The former Executive Vice President of Unilever Ghana and Nigeria, Yaw Nsarkoh, says Ghana’s democracy was never built on genuine independence; it is, instead, a grand illusion rooted in a distorted reality.
“Our democratic project didn’t begin from a position of real sovereignty,” he told JoyNews’ PM Express.
“What we called independence was, at best, symbolic. It wasn’t backed by control over our productive forces. You had a flag, an anthem, and a dark-skinned president, but that doesn’t make you truly independent.”
Drawing from his widely discussed lecture at the Ghana Academy of Arts and Sciences — ‘Iniquities of Iniquity in Our Santa Claus Democracy’ — Yaw Nsarkoh described Ghana’s political space as a dangerous parody of democracy: one that functions more like a “public auction for the highest bidder” than a participatory governance system.
“The electorate,” he said, “has been reduced to ballots. Not citizens. Just ballots.”
He dismissed comparisons with thriving democracies like Singapore as intellectually lazy. “People keep saying, look at Singapore. But Singapore didn’t start modern democracy at GDP per capita levels of $3,000.

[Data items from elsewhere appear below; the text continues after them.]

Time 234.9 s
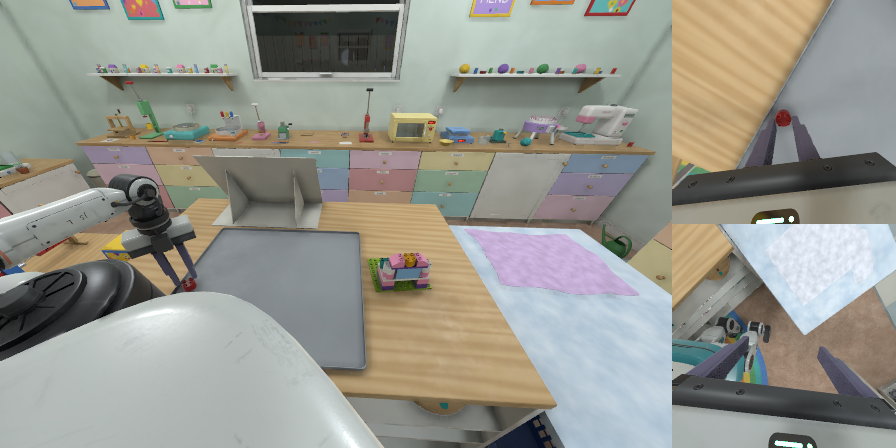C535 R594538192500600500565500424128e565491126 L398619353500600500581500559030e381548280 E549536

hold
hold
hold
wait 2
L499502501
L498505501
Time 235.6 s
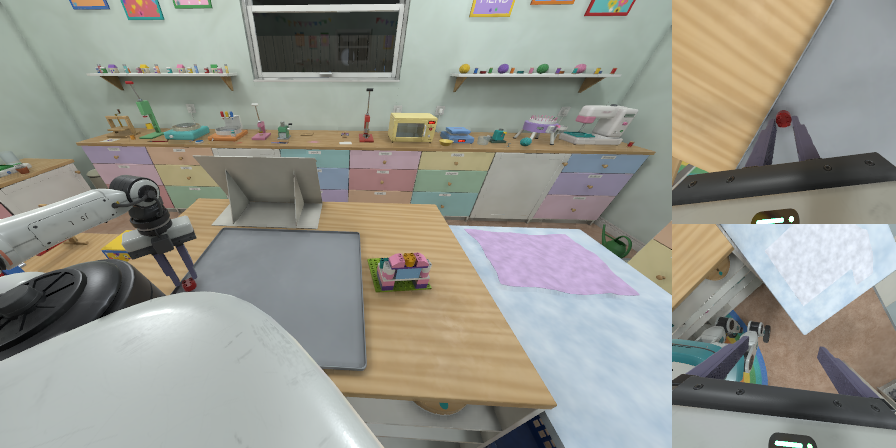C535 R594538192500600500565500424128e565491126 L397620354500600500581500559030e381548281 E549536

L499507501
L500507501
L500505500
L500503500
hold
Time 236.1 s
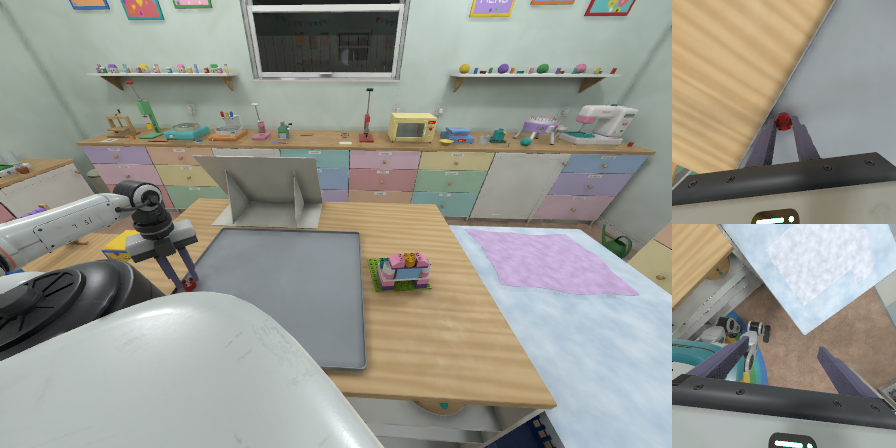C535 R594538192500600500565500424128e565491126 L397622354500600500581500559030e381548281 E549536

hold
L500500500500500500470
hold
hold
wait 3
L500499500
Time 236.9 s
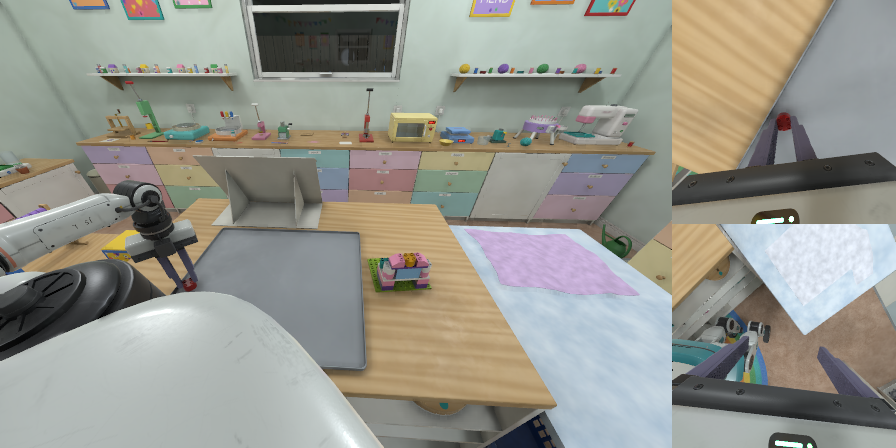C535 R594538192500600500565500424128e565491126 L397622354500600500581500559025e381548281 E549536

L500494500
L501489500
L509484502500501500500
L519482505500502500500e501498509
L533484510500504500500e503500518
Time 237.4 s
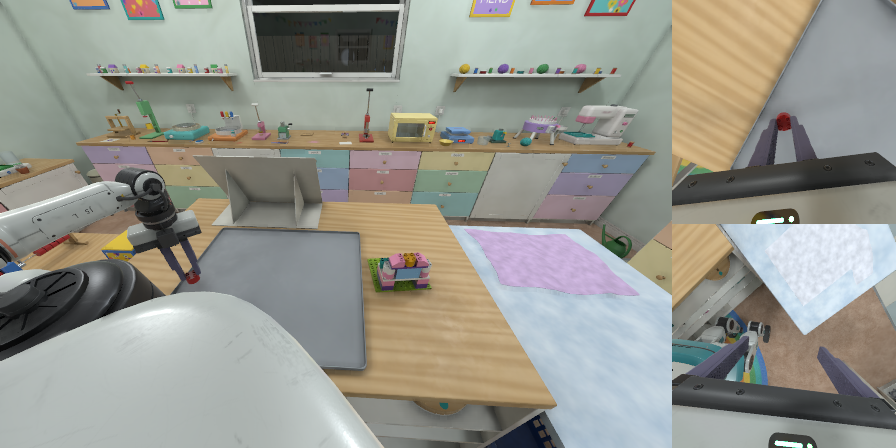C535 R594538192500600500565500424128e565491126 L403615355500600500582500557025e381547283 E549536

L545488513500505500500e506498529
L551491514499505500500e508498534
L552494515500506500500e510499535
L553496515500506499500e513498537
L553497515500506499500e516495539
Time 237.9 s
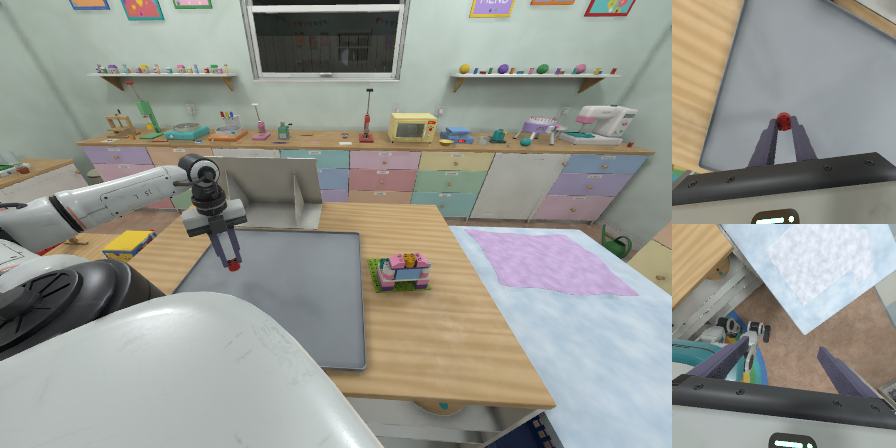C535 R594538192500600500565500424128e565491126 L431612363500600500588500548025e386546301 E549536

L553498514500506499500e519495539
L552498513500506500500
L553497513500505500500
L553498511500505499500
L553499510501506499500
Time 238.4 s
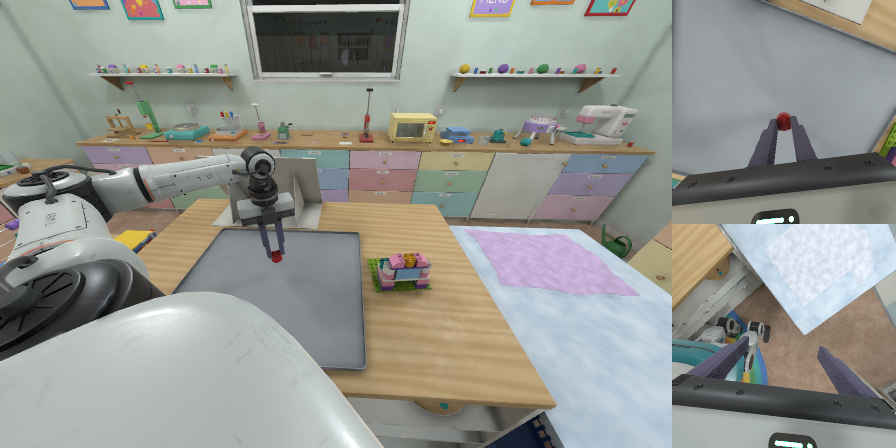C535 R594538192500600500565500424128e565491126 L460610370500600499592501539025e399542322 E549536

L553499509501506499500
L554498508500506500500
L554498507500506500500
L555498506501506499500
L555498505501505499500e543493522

"Their context was different. They had centuries-old institutions, strong traditions. We, on the other hand, were dealing with colonial hangovers — no capital accumulation, no institutional depth.”

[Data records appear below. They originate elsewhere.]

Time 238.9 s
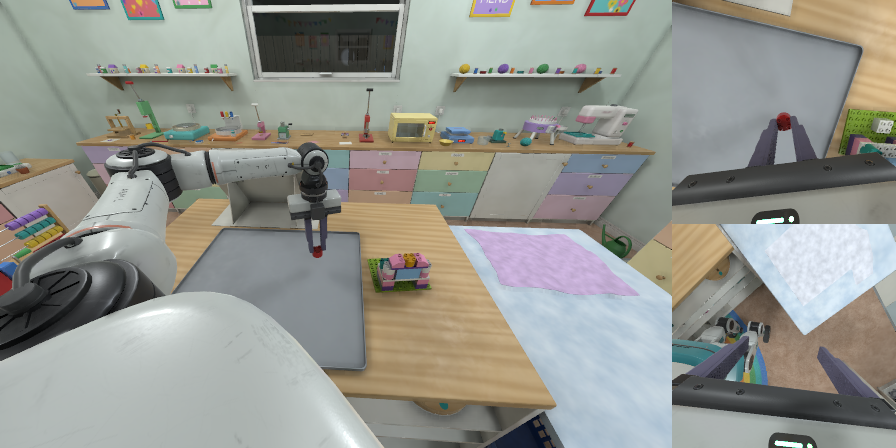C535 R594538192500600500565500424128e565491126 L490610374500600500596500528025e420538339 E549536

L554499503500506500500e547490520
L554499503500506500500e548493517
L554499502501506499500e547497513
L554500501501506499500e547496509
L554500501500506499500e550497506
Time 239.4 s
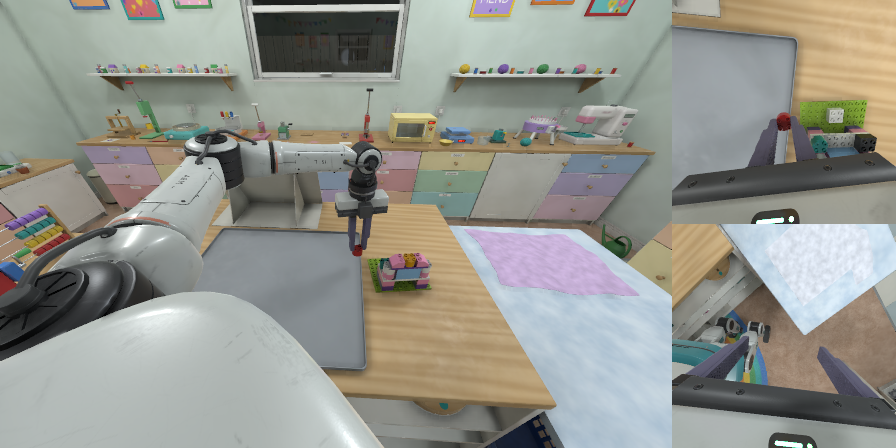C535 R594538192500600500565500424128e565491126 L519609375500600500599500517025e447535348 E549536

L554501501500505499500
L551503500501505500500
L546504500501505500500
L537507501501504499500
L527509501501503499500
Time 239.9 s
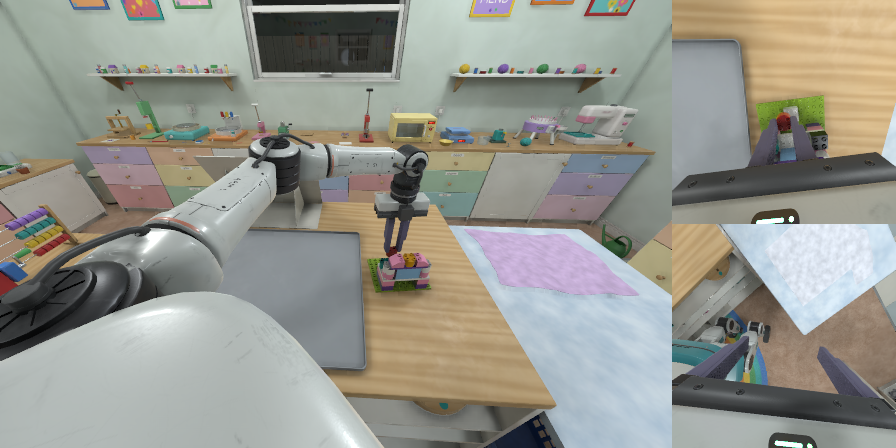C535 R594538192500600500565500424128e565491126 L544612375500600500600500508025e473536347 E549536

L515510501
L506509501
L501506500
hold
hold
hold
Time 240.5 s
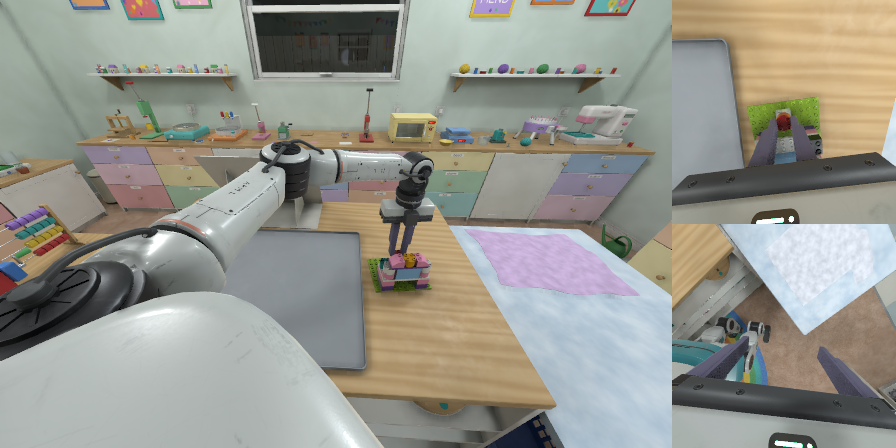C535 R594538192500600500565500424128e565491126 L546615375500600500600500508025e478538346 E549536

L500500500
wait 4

Quoting political thinkers like Claude Ake and citing texts like Return to the Source by Kabral Blay-Amihere, Yaw Nsarkoh laid bare a searing critique of Ghana’s post-colonial elite.
“They simply replaced the colonialists,” he said. “They took over the state apparatus and looked after themselves. They didn’t liberate us — they inherited the machinery of control and became its new masters.”
His dissection of the failures went beyond philosophy. Yaw Nsarkoh zeroed in on what he called the collapse of Local Government as evidence of a hollow democracy.
“There is no meaningful devolution of power,” he argued. “The institutions closest to the people are broken. You can’t talk about a functioning democracy when Local Government has essentially collapsed.”
According to him, the consequences are now playing out in real time.
“What we’re seeing is the erosion of public trust, the commodification of politics, and a creeping cynicism among the youth. They’re not apathetic because they’re lazy. They’re disillusioned. They know this isn’t what democracy is supposed to be.”
Yaw Nsarkoh didn’t spare Ghana’s intellectual class either.
“We’ve failed to create a truly indigenous intellectual tradition to interrogate our own political evolution. Instead, we copy frameworks that don’t fit and wonder why they break.”
Yaw Nsarkoh concluded with a warning: “We are not dealing with cosmetic dysfunction. We are dealing with foundational cracks. If we don’t confront this distorted reality, we risk institutional collapse under the weight of our delusions.”